I would like to obtain the unique sorted items based on alignment (alignment in the sense of sequence alignment of those lists. Like so:
['a', 'b', 'd', 'e', 'f']
I am sure this is a common problem which has been solved before but I have a hard time finding similar cases. This SO thread deals with a similar issue but the ground truth is known. Here I would like to find the underlying order of strings.
Unfortunately, the longest sequence is not guaranteed to start with e.g. 'a'
I had a look at difflib but I am not sure if this is the right toolbox.
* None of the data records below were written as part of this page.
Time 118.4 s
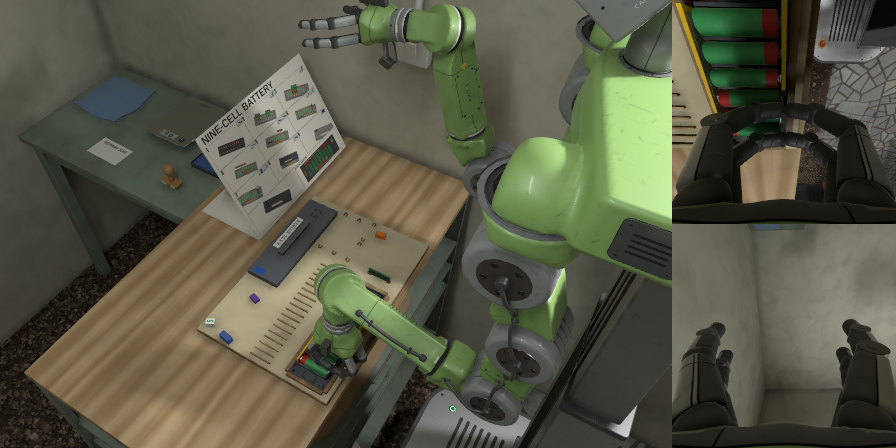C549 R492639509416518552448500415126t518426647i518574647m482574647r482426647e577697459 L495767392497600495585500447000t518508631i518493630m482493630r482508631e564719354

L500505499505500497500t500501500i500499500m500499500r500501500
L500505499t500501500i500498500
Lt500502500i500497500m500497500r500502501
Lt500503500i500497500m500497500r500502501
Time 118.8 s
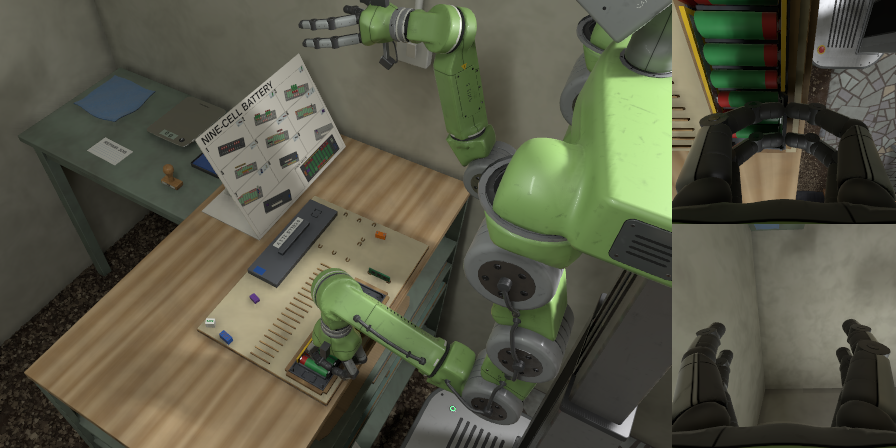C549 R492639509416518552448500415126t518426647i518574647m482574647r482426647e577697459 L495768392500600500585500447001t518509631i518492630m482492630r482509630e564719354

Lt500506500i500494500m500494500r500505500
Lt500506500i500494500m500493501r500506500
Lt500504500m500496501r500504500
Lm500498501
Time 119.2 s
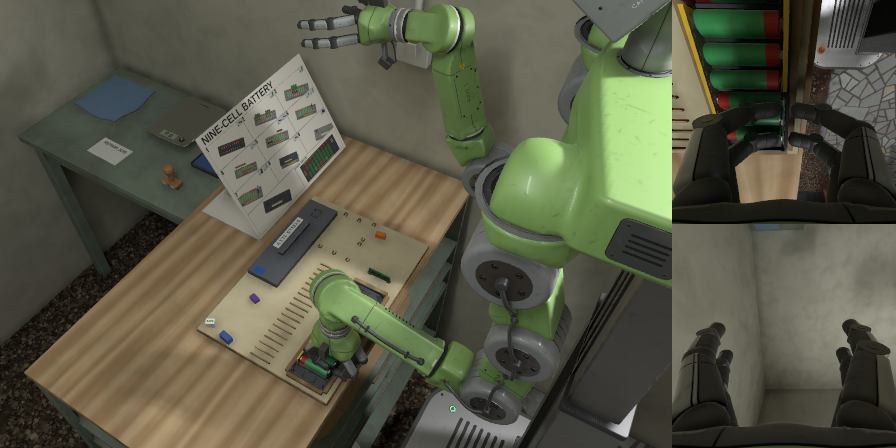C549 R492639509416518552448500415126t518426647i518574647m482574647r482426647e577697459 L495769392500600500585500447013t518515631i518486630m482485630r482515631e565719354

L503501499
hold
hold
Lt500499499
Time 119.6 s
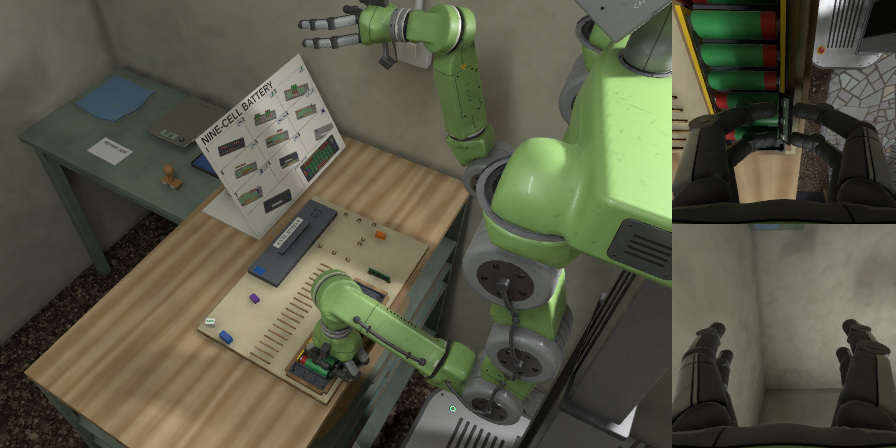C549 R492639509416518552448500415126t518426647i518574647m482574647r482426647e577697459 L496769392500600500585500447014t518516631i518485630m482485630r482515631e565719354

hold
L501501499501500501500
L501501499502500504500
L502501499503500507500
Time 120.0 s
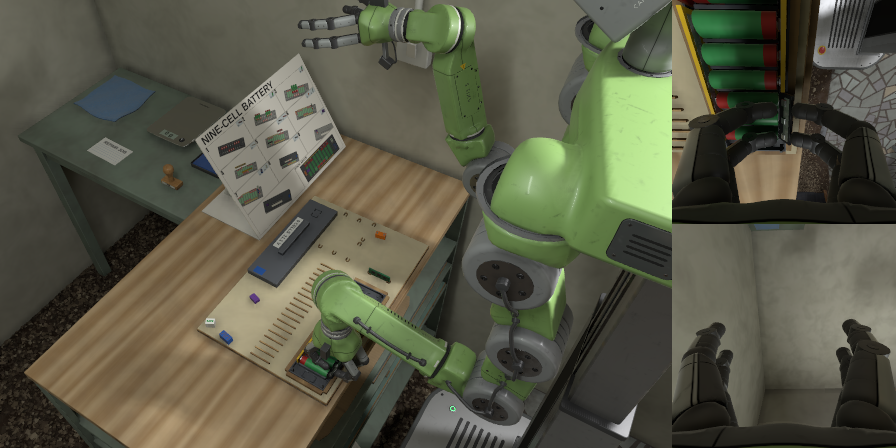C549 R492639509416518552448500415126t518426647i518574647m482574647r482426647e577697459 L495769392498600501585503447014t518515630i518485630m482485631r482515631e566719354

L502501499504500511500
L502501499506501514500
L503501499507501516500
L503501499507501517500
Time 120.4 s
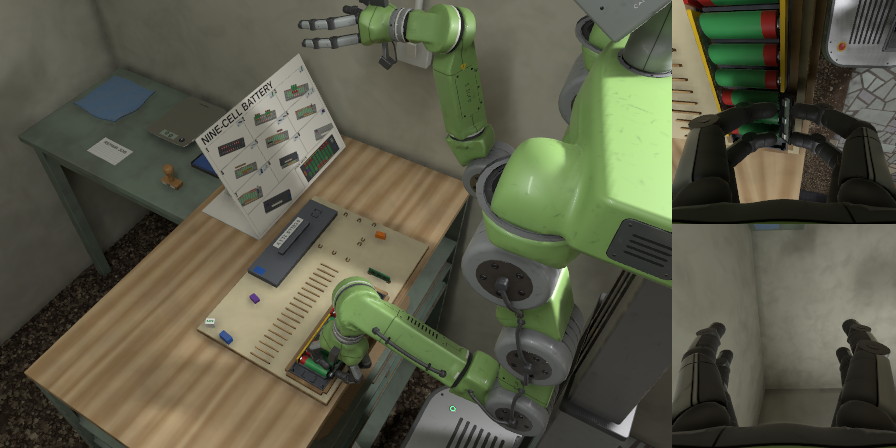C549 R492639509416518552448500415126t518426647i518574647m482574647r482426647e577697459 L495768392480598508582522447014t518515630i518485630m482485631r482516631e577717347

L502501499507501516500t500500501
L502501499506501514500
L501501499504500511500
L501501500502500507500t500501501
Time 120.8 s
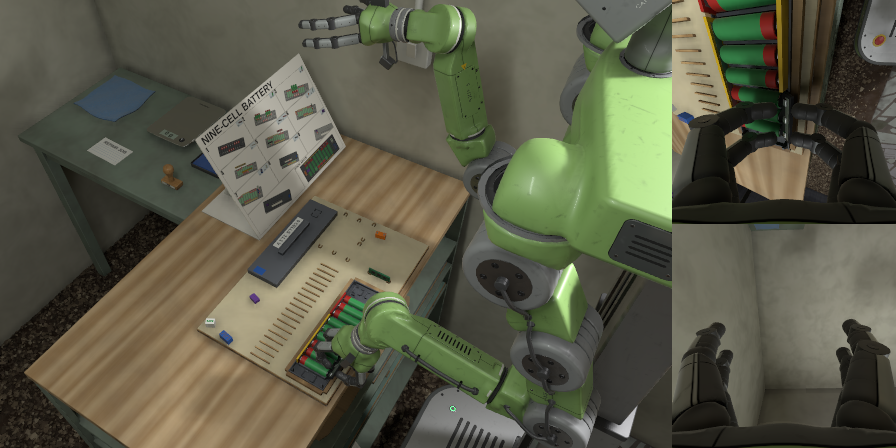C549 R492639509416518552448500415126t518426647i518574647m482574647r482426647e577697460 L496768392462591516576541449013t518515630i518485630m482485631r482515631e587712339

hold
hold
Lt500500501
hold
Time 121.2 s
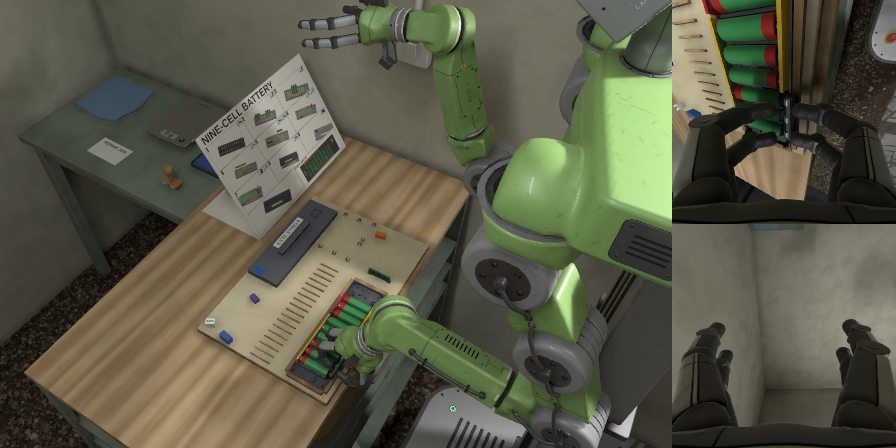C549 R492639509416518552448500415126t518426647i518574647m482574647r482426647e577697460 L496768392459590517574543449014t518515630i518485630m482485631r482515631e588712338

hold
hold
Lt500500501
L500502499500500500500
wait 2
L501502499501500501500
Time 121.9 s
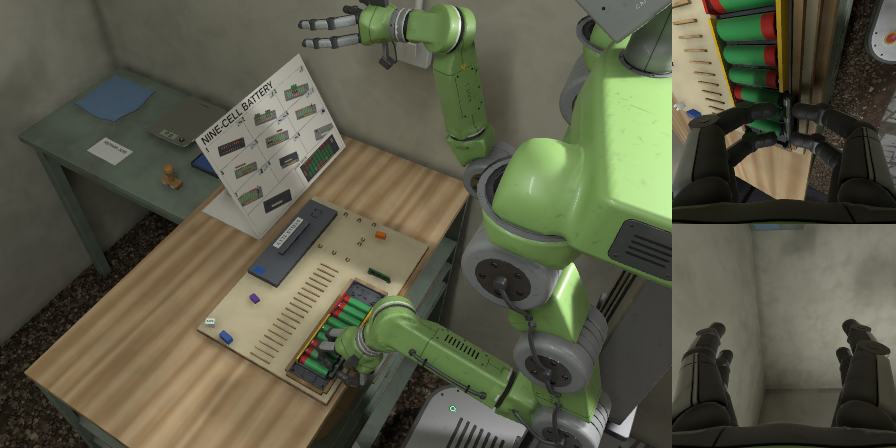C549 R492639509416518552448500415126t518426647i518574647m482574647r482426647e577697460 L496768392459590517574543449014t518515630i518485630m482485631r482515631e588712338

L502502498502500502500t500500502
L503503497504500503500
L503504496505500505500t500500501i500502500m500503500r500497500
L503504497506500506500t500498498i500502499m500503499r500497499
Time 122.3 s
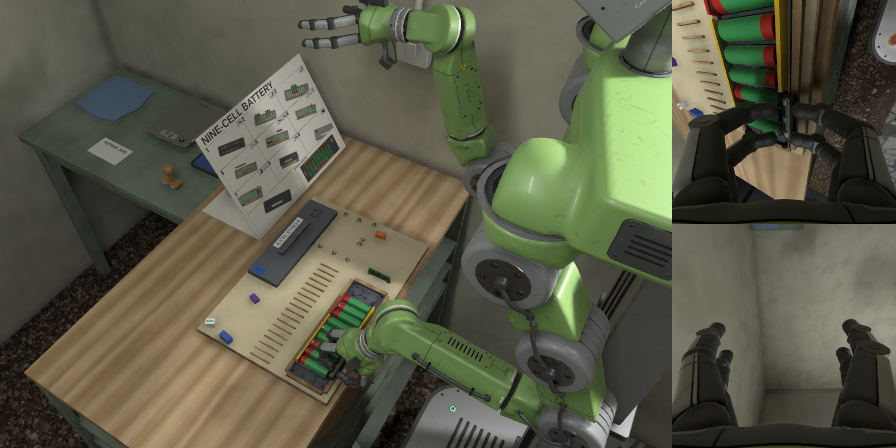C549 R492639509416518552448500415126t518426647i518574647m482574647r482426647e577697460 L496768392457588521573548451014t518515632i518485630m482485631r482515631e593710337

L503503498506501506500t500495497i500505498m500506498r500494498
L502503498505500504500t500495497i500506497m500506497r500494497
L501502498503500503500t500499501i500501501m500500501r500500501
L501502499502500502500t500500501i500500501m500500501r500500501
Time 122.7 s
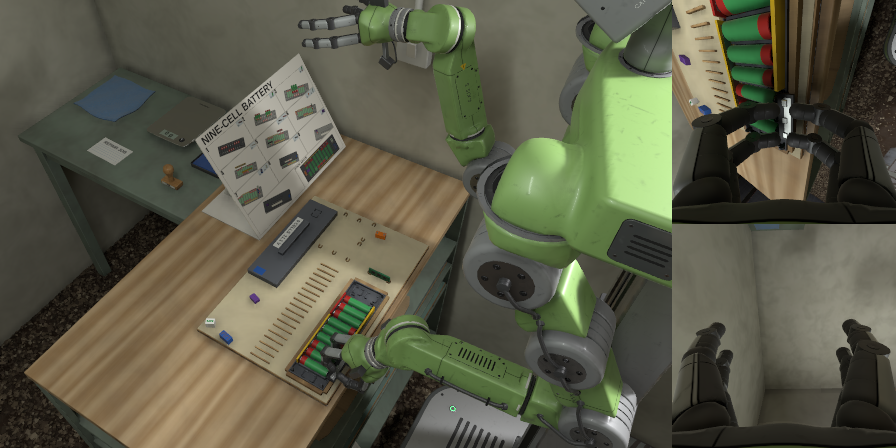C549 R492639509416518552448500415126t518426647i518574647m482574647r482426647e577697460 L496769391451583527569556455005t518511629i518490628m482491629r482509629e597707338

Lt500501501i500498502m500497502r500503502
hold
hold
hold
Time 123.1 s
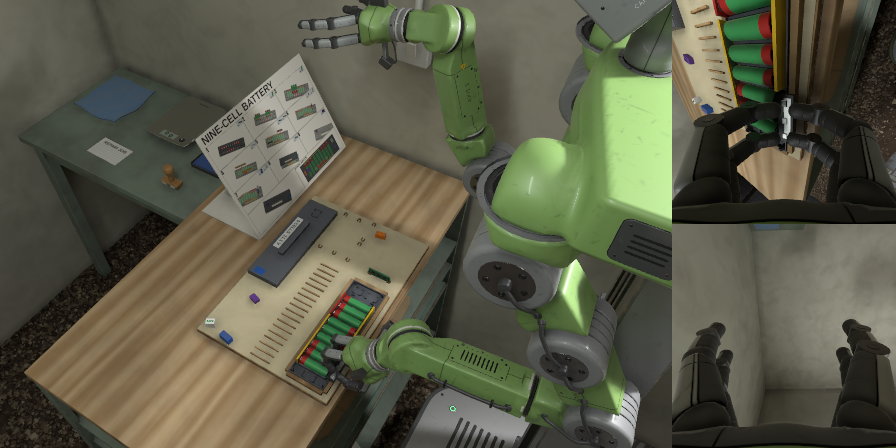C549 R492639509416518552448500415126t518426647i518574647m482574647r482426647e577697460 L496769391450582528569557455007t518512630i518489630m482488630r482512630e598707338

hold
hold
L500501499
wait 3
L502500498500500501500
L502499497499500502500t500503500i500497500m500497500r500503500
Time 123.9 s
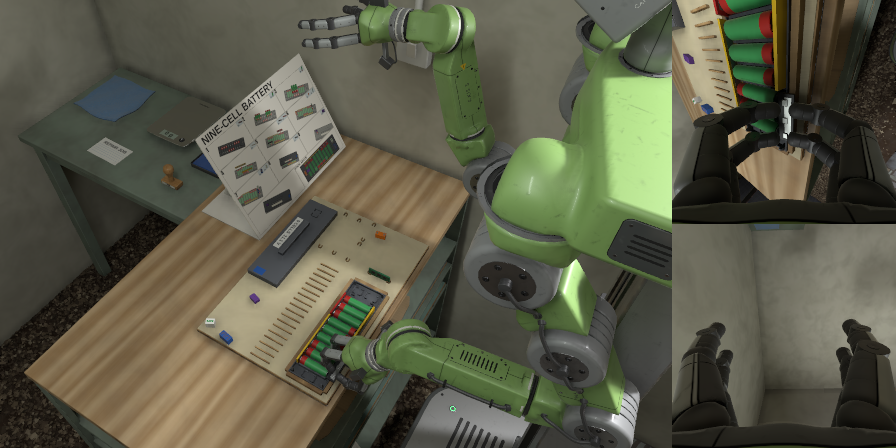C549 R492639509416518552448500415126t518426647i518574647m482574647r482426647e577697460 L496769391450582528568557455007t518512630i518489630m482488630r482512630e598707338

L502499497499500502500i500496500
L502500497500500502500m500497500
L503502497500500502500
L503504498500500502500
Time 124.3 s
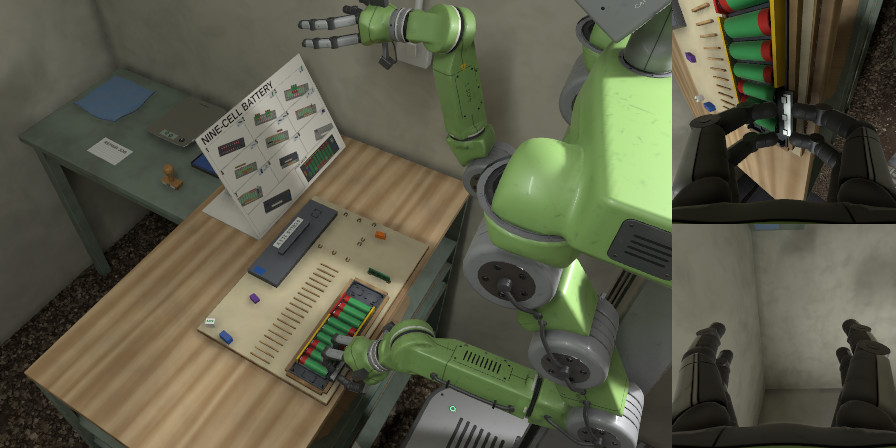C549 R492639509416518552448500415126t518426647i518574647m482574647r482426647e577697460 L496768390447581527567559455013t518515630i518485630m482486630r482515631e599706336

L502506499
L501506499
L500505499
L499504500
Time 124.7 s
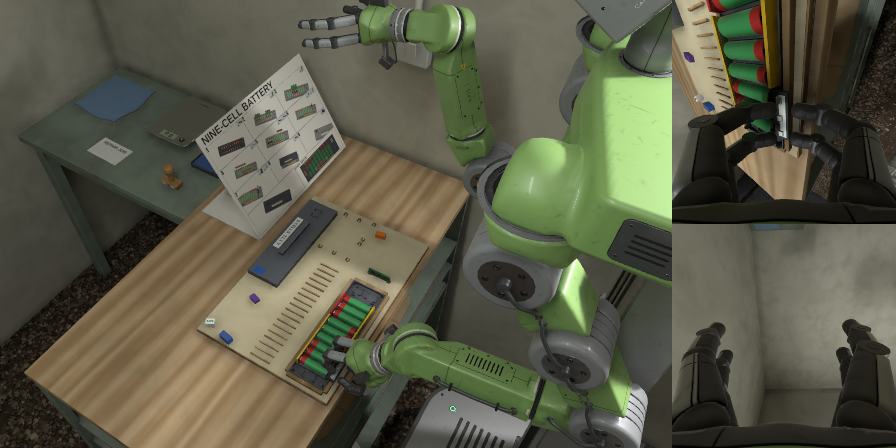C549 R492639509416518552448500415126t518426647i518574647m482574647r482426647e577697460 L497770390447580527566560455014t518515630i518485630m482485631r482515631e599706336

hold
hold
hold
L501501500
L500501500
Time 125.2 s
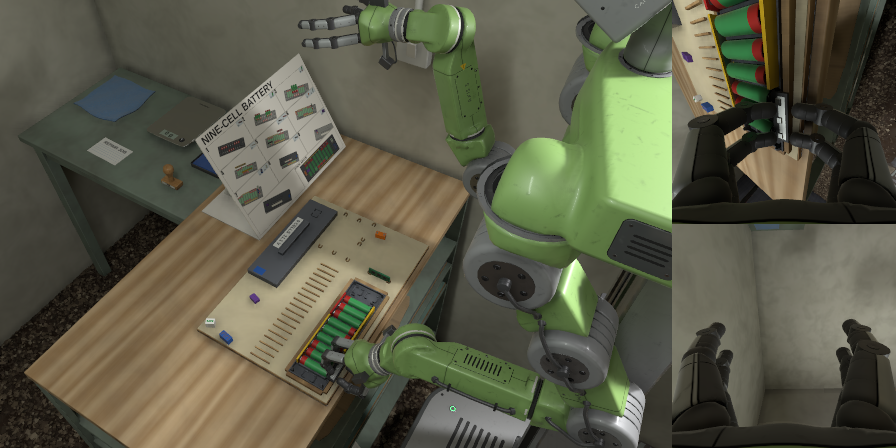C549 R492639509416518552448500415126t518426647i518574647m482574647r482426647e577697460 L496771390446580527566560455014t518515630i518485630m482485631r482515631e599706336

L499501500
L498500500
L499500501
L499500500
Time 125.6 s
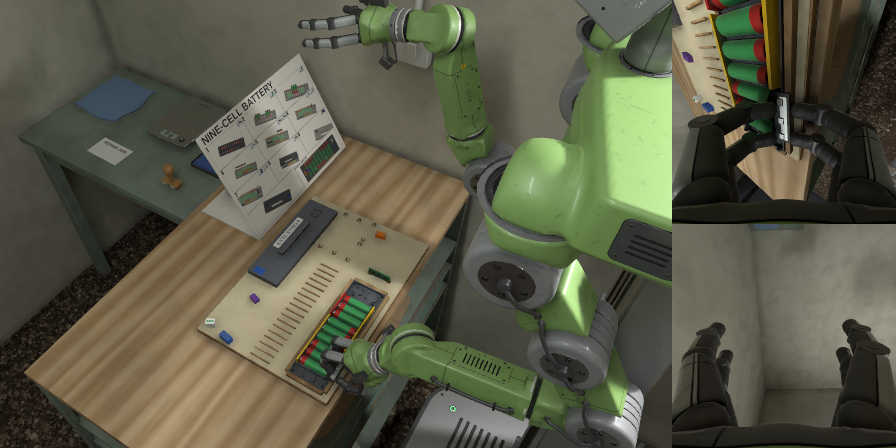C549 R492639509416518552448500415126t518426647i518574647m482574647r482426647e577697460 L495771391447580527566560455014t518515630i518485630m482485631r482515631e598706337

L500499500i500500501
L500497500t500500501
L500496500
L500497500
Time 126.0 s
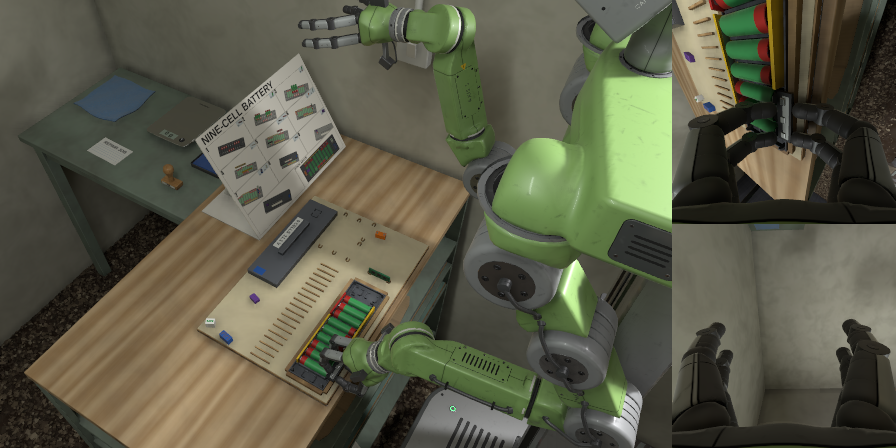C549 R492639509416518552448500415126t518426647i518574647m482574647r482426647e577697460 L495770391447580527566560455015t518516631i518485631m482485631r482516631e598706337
Any hints are appreciated.
EDIT:
I found a solution based on NetworkX
import networkx as nx
l = [['b', 'd'], ['b', 'd', 'e', 'f'], ['a', 'b', 'd', 'f'], ['b', 'd', 'e'], ['d', 'e', 'f'], ['f'], ['d', 'f']]
# get tuples (start, stop)
new_l = []
for item in l:
for index, subitem in enumerate(item):
if len(item) > 1:
if index < len(item)-1:
new_l.append((subitem, item[index+1]))
# create a graph using those tuples
uo_graph = nx.DiGraph()
for item in new_l:
uo_graph.add_edge(*item)
[item for item in nx.topological_sort(uo_graph)]
Out[10]: ['a', 'b', 'd', 'e', 'f']
Would be interesting if there are more pythonic solutions to this kind of problem. Especially, it would be interesting to know how to apply a check if there are multiple solutions.